RUU Ketahanan Keluarga, Jurus Efektif Tangkal Krisis Perceraian?

Oleh: Kunthi Mandasari

 

LensaMediaNews— Miris, bertambahnya tahun justru diikuti dengan peningkatan angka perceraian. Tak tanggung-tanggung, dengan total nyaris setengah juta janda baru lahir di tahun 2019. Dari jumlah itu, mayoritas perceraian terjadi atas gugatan istri (m.detik.com, 28/02/2020).

 

Masih dari sumber yang sama, berdasarkan Laporan Tahunan Mahkamah Agung (MA) 2019, perceraian tersebar di dua pengadilan yaitu Pengadilan Negeri dan Pengadilan Agama. Pengadilan Agama untuk menceraikan pasangan muslim, sedangkan Pengadilan Negeri menceraikan pasangan non muslim.

 

Dari data Pengadilan Negeri di seluruh Indonesia, hakim telah memutus perceraian sebanyak 16.947 pasangan. Adapun di Pengadilan Agama sebanyak 347.234 perceraian berawal dari gugatan istri.

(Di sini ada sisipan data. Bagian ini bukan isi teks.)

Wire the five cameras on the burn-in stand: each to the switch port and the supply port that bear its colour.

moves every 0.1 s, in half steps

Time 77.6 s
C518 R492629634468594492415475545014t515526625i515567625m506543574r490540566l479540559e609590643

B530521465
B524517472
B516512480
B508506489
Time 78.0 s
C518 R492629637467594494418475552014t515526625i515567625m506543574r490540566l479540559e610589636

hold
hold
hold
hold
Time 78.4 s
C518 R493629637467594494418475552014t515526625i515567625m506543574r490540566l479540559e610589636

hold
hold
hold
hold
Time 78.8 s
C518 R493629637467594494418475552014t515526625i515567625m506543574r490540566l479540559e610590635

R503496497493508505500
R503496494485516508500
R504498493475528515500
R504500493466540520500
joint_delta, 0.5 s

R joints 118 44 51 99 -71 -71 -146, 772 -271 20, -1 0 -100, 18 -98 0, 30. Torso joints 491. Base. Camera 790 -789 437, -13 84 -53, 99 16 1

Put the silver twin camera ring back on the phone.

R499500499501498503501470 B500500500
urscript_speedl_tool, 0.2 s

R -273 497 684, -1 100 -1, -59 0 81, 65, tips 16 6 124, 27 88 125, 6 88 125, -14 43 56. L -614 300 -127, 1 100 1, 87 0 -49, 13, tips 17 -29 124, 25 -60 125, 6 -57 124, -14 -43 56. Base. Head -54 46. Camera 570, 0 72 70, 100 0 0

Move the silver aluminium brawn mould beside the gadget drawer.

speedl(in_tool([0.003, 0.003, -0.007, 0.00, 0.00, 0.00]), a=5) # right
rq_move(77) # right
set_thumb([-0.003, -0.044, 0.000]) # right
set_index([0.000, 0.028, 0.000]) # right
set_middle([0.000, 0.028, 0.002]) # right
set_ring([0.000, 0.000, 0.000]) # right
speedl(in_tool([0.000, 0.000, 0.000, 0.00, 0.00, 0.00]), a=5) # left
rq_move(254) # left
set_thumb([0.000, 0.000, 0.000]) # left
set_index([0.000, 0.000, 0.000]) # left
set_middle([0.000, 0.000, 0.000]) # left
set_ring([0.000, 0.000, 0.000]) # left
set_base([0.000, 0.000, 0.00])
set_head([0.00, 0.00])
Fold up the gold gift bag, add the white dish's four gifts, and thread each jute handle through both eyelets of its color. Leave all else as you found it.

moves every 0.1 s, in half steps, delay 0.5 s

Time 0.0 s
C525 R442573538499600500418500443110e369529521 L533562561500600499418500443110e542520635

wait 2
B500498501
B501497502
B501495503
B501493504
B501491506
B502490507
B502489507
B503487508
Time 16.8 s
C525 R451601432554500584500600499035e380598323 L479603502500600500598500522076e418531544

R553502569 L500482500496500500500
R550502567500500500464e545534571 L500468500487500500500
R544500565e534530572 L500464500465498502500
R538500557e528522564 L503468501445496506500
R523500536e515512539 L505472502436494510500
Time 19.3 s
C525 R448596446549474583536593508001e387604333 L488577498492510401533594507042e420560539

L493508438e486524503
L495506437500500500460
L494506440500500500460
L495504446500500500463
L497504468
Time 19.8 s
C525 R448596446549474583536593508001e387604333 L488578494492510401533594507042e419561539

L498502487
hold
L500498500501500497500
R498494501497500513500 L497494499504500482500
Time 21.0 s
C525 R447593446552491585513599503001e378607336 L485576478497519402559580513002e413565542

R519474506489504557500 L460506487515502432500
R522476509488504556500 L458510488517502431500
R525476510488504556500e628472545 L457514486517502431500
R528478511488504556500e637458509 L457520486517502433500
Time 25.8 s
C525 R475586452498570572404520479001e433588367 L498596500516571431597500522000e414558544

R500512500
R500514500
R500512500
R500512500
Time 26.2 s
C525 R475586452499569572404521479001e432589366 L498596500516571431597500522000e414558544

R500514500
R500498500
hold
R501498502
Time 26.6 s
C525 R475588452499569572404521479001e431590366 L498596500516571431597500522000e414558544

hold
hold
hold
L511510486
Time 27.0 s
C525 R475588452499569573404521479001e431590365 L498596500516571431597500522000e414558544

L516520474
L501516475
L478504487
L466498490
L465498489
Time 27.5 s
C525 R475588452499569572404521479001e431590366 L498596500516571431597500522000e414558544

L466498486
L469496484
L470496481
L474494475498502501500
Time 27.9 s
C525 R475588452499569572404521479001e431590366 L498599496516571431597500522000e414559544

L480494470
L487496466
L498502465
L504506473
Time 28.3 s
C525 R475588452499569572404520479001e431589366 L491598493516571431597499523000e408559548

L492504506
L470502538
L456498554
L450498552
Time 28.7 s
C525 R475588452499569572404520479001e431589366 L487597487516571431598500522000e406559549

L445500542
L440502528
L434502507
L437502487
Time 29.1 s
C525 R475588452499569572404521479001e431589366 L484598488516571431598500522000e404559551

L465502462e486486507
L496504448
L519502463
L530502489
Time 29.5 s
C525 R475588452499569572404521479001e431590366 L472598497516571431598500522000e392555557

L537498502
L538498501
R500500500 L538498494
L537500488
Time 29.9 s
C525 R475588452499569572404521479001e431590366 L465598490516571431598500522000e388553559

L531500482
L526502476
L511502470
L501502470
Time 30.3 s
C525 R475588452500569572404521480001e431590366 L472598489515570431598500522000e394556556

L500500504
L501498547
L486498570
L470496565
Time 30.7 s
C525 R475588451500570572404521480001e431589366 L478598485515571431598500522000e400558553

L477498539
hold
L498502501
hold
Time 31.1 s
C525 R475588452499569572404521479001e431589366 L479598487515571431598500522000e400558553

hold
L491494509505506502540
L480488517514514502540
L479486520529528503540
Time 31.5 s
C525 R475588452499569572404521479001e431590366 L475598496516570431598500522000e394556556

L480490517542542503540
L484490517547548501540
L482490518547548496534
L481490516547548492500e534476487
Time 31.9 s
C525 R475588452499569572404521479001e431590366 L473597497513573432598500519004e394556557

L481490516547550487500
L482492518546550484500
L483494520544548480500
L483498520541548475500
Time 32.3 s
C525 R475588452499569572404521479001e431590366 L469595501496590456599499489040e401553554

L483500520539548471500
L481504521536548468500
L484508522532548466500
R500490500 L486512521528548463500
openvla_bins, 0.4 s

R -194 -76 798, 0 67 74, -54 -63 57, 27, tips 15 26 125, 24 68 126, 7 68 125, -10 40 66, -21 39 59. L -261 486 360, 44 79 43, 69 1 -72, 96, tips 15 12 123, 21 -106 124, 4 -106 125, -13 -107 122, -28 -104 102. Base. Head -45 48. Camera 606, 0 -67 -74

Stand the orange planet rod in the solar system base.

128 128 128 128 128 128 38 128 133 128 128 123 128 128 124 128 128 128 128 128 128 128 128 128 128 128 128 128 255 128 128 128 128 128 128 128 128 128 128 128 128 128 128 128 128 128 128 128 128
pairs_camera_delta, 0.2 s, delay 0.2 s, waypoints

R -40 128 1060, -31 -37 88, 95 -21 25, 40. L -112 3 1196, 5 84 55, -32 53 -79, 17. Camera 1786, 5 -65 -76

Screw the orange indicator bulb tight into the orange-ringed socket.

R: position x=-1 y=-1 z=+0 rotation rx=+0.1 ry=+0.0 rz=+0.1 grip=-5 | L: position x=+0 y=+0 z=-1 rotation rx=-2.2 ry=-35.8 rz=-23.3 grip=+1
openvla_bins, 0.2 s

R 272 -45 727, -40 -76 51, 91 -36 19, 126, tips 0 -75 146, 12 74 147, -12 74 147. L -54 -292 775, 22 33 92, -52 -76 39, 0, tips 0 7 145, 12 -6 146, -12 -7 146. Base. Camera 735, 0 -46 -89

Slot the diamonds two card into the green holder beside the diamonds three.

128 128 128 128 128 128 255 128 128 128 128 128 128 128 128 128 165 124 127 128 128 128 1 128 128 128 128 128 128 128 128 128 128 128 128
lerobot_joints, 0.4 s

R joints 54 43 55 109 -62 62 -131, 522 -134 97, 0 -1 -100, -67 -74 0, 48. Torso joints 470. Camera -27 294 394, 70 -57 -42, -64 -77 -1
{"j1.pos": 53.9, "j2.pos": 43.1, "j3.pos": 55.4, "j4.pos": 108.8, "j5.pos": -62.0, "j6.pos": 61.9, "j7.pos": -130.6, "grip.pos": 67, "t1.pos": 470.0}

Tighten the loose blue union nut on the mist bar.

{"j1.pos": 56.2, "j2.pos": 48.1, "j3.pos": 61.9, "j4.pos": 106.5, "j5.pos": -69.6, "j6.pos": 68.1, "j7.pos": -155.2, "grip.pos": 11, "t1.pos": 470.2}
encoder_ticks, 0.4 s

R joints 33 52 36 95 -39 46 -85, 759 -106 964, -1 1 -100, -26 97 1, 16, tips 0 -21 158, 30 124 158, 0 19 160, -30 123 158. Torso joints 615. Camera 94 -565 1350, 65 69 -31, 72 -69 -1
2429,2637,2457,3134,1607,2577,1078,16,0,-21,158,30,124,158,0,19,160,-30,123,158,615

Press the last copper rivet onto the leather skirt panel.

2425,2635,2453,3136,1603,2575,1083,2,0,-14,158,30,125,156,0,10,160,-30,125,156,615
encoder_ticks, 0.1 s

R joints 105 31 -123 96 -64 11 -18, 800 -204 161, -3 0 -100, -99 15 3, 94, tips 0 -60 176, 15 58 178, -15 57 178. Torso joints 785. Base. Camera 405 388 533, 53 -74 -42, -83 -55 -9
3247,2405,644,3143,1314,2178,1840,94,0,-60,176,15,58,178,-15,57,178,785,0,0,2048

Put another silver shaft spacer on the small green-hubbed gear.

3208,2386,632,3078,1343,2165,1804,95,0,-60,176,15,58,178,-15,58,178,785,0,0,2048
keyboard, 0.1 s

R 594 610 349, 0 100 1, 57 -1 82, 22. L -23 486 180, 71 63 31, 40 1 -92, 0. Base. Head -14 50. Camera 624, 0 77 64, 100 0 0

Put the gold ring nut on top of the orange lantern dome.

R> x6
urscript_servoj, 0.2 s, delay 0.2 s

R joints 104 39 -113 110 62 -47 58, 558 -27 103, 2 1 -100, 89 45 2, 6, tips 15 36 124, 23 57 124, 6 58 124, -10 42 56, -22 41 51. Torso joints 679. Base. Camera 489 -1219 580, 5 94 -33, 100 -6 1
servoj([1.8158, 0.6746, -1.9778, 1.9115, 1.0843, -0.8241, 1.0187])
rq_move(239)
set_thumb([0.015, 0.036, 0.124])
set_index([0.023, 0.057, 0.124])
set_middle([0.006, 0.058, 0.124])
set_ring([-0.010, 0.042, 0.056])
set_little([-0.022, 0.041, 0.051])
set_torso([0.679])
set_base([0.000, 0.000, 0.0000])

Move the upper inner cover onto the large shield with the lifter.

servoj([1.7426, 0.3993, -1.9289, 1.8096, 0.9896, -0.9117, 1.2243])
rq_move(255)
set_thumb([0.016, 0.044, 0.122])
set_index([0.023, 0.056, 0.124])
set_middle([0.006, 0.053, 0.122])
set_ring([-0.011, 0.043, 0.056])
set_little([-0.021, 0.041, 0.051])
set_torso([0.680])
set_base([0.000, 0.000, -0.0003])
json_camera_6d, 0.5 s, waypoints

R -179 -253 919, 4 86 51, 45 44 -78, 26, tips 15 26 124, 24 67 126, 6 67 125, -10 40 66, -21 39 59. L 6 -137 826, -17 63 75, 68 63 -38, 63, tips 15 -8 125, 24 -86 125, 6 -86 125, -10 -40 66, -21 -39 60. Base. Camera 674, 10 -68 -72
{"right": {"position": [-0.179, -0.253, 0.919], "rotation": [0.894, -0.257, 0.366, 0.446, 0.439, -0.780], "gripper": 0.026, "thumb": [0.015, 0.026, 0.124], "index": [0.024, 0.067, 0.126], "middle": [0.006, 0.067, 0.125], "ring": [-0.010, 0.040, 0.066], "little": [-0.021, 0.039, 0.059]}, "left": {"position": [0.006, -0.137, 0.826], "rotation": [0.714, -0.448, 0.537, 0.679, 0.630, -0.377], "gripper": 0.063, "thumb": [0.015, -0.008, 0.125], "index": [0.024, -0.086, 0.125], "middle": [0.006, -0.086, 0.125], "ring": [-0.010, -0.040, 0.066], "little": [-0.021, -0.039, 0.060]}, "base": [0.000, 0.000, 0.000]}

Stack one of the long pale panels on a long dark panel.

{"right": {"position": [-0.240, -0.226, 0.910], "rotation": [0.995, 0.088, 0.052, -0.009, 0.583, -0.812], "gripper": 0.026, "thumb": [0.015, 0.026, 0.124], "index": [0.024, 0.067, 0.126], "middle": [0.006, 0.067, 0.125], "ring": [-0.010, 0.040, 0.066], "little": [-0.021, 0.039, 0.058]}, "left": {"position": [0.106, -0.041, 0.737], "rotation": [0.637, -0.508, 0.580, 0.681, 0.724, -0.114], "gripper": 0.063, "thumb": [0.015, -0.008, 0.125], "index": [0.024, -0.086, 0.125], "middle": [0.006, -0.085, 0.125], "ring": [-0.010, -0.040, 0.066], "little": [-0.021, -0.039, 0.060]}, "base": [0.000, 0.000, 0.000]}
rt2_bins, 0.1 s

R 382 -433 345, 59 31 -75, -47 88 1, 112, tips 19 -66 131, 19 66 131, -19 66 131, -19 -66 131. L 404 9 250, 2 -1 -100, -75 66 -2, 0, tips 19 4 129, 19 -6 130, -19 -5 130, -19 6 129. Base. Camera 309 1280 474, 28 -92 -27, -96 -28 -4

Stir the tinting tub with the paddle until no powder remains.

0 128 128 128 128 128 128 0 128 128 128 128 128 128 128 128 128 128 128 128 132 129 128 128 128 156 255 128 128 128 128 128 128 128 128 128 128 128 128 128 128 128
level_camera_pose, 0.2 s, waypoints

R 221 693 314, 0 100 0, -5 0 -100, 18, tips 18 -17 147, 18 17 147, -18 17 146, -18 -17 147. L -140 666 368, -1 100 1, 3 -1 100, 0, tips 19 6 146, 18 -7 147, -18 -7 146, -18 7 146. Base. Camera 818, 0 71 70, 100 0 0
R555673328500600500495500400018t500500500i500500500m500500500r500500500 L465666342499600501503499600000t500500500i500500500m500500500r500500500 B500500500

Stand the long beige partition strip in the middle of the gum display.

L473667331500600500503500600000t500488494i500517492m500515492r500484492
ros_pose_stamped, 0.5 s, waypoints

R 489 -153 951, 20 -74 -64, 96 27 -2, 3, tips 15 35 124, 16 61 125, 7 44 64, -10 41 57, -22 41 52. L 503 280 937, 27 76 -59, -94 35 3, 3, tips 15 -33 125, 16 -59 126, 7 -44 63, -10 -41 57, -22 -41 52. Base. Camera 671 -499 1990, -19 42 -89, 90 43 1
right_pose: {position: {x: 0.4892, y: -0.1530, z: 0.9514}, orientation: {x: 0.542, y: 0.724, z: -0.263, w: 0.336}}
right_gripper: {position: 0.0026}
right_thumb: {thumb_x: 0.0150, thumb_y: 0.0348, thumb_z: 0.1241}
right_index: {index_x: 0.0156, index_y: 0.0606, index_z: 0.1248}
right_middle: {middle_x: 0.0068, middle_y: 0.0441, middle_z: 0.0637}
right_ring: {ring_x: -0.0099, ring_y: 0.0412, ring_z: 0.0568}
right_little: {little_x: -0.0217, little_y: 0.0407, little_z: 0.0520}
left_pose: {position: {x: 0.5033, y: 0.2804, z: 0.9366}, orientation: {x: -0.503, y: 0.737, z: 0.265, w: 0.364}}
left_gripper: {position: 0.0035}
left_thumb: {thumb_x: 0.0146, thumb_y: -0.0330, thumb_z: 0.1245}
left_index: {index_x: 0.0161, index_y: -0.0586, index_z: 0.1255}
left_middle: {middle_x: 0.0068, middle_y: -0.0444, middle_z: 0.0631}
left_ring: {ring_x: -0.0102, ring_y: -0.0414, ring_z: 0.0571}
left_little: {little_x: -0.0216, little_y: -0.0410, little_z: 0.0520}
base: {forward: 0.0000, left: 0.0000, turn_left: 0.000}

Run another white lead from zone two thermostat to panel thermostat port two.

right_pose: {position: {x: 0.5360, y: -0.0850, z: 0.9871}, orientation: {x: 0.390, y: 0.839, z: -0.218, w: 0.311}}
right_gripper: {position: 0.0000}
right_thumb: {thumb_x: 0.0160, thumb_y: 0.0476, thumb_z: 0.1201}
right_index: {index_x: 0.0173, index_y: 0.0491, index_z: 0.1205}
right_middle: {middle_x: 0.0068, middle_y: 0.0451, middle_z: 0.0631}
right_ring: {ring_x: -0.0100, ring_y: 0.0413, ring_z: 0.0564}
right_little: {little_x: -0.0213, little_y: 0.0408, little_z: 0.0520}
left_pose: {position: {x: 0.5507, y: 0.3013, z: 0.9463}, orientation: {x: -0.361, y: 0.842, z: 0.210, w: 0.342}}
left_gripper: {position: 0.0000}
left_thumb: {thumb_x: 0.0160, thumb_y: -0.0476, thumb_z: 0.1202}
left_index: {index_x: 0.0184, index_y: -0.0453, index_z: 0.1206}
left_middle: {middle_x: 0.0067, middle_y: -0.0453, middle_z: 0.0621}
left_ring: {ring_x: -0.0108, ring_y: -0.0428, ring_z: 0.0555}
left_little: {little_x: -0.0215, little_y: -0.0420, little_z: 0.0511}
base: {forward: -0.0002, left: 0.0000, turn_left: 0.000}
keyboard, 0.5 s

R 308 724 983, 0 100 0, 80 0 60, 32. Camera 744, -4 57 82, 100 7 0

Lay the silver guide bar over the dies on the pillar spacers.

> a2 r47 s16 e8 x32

Sedangkan 121.042 perceraian di Pengadilan Agama dilakukan atas permohonan talak suami. Sehingga total di seluruh Indonesia sebanyak 485.223 pasangan.

 

Dengan banyaknya kasus perceraian menyisakan banyak permasalahan. Baik berupa materi maupun non materi. Yaitu penetapan hak asuh anak ataupun eksekusi nafkah bagi anak serta mantan istri.

 

Oleh karenanya, RUU Ketahanan Keluarga dianggap penting untuk menangkal krisis keluarga. Sebagaimana tertuang dalam Pasal 74 ayat 3c. Pemerintah daerah juga wajib melaksanakan penanganan krisis keluarga karena perceraian dalam Pasal 78 RUU Ketahanan Keluarga.

 

RUU Ketahanan Keluarga dianggap sebagai solusi untuk permasalahan keluarga. Meskipun ada banyak pro maupun kontra yang menyertai. Bahkan ada tudingan, draft RUU Ketahanan Keluarga dituduh memiliki upaya memasukkan ideologi agama tertentu pada RUU ini.

 

Padahal krisis ketahanan pada keluarga tidak akan selesai hanya dengan RUU KK. Karena akar permasalahannya bukan hanya terletak pada rumah tangga, tetapi akibat penerapan sistem sekuler. Sistem yang meniadakan keberadaan Allah sebagai pencipta. Menyembah pada aturan manusia yang banyak celahnya. Aturan yang mendewakan kebebasan. Membebaskan manusia berbuat sesuka hatinya. Padahal setiap orang memiliki tolak ukur yang berbeda.

 

Ideologi kapitalis menjadikan materi sebagai sumber kebahagiaan. Maka tak heran jika keluarga dalam sistem sekuler kapitalistik rentan dengan perceraian. Mengingat ekonomi sulit didapatkan. Kekayaan hanya berputar pada segelintir orang. Mencari pekerjaan susah, gelombang PHK merebak, berbagai pajak di segala lini terutama bagi kalangan menengah ke bawah, harga kebutuhan tak murah serta berbagai kebutuhan lainnya yang turut memberatkan. Sedangkan lapangan pekerjaan yang tercipta justru lebih banyak untuk perempuan. Alhasil, bukan hanya urusan dapur yang sulit terpenuhi, tetapi juga peran sebagai pasangan maupun orang tua sering terabaikan. Maka tak heran jika akhirnya perpisahan menjadi jalan yang dianggap paling memungkinkan.

 

Padahal Islam membangun ketahanan keluarga dengan asas akidah. Melalui ketakwaan bagi setiap anggota keluarga. Menjadikan ridha Allah sebagai standar kebahagiaan. Alhasil, setiap orang melaksanakan kewajibannya sesuai peran masing-masing dengan penuh kesadaran

 

Selain itu, negara yang menerapkan Islam secara kafah akan mengatasi seluruh permasalahan yang ada. Sendi ekonomi dengan penerapan ekonomi syariah yang bebas riba, pengelolaan SDA yang tepat guna serta distribusi yang merata akan memberikan kesejahteraan dan keberkahan. Tak perlu adanya RUU KK, tetapi cukup dengan kembali menerapkan syariah-Nya ketahan keluarga akan tercipta dengan sendirinya.